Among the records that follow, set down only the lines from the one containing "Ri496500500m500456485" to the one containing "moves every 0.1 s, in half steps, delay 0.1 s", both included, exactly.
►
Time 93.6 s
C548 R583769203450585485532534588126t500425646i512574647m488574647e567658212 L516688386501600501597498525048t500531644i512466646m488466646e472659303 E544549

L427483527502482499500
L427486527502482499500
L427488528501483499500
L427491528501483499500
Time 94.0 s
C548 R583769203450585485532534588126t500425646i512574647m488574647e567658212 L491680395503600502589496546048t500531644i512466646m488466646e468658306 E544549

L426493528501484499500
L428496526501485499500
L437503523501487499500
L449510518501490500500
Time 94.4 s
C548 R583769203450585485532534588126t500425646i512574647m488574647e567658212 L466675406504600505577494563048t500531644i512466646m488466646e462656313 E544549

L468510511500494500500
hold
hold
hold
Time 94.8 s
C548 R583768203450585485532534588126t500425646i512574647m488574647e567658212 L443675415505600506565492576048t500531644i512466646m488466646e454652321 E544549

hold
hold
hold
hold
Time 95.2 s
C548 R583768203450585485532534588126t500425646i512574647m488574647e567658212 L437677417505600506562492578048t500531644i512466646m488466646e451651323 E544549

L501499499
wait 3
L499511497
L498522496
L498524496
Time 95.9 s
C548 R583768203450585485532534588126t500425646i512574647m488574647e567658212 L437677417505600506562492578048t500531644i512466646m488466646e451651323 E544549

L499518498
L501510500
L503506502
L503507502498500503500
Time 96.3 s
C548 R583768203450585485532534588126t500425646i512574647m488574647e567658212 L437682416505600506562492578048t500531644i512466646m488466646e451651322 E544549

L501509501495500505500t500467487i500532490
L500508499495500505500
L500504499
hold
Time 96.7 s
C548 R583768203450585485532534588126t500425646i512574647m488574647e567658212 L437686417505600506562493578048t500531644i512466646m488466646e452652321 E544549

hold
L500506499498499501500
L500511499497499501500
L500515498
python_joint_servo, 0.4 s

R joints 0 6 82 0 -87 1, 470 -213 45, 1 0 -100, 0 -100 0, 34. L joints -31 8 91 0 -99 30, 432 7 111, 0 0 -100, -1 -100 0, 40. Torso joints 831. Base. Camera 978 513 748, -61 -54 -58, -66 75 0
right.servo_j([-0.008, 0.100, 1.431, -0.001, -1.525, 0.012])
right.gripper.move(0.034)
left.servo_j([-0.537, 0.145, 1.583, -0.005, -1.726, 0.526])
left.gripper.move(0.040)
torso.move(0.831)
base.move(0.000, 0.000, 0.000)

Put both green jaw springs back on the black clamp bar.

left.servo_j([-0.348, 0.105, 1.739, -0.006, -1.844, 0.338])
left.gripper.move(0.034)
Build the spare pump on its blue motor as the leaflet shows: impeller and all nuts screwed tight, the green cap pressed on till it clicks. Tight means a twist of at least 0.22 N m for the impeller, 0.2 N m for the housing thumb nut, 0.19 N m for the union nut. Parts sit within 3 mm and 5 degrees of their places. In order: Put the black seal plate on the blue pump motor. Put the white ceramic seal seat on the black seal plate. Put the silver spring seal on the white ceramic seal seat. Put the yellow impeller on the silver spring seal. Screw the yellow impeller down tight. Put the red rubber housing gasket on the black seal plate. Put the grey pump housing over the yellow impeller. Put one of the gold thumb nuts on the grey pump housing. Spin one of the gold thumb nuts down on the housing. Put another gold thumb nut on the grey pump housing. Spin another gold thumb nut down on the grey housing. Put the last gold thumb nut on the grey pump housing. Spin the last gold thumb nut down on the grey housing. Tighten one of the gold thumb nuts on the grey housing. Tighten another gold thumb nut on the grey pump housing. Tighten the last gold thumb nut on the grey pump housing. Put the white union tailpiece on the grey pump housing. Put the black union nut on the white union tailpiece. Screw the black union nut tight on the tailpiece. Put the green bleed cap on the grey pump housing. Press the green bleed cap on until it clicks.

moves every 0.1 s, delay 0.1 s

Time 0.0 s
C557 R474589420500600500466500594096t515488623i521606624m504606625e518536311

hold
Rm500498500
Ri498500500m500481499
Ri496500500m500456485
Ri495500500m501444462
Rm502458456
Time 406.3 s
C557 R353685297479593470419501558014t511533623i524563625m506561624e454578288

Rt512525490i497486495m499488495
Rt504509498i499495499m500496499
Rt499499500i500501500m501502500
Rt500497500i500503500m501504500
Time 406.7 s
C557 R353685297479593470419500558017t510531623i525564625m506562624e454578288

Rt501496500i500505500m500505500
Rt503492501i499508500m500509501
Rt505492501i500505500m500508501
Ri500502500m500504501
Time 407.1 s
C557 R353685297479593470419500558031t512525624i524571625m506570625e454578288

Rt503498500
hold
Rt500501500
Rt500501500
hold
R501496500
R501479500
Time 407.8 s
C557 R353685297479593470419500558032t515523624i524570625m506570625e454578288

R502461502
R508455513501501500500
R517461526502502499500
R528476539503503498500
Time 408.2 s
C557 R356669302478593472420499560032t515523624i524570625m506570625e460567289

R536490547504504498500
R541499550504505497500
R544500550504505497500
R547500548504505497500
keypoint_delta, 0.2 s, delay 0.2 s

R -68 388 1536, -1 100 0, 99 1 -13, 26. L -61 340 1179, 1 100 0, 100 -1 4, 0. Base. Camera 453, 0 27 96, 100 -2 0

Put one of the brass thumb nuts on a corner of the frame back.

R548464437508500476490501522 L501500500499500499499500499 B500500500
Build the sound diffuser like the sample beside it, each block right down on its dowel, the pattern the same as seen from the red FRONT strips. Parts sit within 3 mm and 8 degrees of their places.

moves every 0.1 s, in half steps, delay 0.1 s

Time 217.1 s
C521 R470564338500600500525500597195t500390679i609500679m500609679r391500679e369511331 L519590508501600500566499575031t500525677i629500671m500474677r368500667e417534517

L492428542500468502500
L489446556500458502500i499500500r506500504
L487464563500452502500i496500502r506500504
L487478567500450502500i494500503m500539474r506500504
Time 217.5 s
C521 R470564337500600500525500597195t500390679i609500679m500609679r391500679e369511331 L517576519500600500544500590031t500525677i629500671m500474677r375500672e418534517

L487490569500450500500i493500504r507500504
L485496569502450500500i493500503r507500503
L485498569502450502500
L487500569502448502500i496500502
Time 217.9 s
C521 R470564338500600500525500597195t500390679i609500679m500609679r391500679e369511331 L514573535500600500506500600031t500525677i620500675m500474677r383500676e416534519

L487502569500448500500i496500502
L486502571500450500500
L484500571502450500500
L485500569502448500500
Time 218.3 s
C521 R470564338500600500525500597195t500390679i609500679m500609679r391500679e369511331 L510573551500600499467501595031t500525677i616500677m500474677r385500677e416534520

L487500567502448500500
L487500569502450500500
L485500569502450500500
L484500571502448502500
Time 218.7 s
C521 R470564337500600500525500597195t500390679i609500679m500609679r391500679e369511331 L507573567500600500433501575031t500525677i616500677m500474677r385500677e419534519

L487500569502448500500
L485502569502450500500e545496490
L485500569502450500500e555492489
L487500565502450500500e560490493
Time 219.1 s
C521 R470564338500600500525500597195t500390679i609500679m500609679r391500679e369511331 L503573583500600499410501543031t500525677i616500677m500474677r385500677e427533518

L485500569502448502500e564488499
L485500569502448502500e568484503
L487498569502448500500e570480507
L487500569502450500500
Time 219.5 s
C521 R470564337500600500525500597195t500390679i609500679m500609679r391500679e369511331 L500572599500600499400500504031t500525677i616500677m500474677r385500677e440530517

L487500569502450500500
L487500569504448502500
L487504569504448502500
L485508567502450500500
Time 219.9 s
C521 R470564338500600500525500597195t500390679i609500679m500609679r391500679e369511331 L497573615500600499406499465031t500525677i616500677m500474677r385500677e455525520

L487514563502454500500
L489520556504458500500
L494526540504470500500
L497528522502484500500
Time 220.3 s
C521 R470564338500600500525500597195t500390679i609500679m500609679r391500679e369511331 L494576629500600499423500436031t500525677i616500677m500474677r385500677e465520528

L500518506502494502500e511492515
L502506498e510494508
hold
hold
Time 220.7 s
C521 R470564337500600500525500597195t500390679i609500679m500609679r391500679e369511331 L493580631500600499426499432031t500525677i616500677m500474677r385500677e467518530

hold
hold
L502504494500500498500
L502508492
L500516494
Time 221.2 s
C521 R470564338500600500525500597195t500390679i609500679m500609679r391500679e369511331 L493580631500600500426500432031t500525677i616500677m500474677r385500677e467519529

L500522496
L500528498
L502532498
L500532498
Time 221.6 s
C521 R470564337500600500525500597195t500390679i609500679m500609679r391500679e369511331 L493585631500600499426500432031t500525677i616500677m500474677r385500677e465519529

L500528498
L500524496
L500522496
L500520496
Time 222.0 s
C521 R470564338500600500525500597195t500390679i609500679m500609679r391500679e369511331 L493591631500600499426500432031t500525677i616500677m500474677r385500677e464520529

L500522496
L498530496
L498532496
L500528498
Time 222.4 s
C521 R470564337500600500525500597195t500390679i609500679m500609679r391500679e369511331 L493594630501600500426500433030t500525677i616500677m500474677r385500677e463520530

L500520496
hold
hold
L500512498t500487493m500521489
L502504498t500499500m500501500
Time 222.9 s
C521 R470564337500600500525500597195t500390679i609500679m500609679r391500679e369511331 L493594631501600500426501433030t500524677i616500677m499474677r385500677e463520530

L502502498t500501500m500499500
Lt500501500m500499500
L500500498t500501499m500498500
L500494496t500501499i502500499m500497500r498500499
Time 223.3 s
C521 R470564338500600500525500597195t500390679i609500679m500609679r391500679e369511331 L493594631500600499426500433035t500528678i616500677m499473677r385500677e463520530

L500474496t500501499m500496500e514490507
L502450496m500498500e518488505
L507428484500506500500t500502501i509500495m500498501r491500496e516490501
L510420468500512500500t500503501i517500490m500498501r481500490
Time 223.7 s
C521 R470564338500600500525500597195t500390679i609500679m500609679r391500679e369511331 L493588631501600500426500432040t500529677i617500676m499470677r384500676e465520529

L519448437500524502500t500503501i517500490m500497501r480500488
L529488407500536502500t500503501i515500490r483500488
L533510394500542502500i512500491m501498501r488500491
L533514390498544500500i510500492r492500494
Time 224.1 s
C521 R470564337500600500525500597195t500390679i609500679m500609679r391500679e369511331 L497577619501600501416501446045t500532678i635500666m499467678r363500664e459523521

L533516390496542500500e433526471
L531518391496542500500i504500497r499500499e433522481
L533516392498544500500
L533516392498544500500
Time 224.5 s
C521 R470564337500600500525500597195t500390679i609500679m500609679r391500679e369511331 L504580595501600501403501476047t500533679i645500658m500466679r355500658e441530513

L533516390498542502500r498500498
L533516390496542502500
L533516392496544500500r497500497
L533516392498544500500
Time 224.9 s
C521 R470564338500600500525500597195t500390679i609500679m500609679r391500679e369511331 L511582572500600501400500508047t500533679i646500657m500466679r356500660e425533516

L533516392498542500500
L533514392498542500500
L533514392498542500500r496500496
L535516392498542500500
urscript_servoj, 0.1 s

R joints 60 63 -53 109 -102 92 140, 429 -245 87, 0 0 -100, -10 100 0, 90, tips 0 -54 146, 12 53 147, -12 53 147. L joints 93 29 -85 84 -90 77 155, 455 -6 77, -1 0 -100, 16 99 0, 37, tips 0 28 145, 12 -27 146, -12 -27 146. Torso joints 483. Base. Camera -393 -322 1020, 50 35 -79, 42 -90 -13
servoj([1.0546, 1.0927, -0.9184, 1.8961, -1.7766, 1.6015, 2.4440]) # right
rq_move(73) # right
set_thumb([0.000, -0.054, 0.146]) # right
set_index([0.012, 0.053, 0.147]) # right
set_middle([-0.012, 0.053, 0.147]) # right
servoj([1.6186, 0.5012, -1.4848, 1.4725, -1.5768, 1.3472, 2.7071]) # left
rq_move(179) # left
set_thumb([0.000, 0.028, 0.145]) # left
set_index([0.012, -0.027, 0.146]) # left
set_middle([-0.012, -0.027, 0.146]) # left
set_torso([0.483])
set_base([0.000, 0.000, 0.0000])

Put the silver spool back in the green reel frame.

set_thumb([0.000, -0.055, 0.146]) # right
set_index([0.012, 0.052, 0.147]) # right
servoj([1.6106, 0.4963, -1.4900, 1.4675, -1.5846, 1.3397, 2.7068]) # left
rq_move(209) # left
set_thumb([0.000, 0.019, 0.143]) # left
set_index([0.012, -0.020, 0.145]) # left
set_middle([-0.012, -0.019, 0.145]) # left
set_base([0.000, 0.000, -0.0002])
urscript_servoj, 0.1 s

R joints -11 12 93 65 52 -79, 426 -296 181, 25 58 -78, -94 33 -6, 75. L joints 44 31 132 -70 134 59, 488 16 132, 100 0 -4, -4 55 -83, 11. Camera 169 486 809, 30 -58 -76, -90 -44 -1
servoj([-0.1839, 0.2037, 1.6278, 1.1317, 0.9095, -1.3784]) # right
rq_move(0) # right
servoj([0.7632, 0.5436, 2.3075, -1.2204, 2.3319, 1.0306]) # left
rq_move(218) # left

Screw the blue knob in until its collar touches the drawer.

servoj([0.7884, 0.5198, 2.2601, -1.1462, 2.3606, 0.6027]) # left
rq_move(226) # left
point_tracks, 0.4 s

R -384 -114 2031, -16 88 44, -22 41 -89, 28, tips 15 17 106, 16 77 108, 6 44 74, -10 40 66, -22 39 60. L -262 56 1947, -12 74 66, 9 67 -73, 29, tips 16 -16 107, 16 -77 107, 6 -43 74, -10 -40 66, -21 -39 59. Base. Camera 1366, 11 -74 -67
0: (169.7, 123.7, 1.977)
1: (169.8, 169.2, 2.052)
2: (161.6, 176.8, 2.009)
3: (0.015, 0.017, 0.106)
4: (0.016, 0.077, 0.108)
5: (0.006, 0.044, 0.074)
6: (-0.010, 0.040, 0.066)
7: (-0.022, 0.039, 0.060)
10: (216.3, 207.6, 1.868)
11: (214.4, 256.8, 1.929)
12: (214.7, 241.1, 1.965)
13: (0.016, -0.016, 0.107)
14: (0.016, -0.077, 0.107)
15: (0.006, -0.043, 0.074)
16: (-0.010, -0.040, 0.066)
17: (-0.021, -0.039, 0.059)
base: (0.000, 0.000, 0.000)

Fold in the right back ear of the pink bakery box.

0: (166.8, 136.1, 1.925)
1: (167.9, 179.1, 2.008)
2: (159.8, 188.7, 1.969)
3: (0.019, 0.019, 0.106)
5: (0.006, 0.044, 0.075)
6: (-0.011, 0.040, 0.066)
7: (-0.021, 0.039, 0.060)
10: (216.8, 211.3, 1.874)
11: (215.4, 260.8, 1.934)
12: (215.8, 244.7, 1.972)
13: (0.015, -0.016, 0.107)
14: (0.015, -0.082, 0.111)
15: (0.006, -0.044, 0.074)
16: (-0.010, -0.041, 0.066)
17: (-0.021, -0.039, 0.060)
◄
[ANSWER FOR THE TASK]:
Ri496500500m500456485
Ri495500500m501444462
Rm502458456
Time 406.3 s
C557 R353685297479593470419501558014t511533623i524563625m506561624e454578288

Rt512525490i497486495m499488495
Rt504509498i499495499m500496499
Rt499499500i500501500m501502500
Rt500497500i500503500m501504500
Time 406.7 s
C557 R353685297479593470419500558017t510531623i525564625m506562624e454578288

Rt501496500i500505500m500505500
Rt503492501i499508500m500509501
Rt505492501i500505500m500508501
Ri500502500m500504501
Time 407.1 s
C557 R353685297479593470419500558031t512525624i524571625m506570625e454578288

Rt503498500
hold
Rt500501500
Rt500501500
hold
R501496500
R501479500
Time 407.8 s
C557 R353685297479593470419500558032t515523624i524570625m506570625e454578288

R502461502
R508455513501501500500
R517461526502502499500
R528476539503503498500
Time 408.2 s
C557 R356669302478593472420499560032t515523624i524570625m506570625e460567289

R536490547504504498500
R541499550504505497500
R544500550504505497500
R547500548504505497500
keypoint_delta, 0.2 s, delay 0.2 s

R -68 388 1536, -1 100 0, 99 1 -13, 26. L -61 340 1179, 1 100 0, 100 -1 4, 0. Base. Camera 453, 0 27 96, 100 -2 0

Put one of the brass thumb nuts on a corner of the frame back.

R548464437508500476490501522 L501500500499500499499500499 B500500500
Build the sound diffuser like the sample beside it, each block right down on its dowel, the pattern the same as seen from the red FRONT strips. Parts sit within 3 mm and 8 degrees of their places.

moves every 0.1 s, in half steps, delay 0.1 s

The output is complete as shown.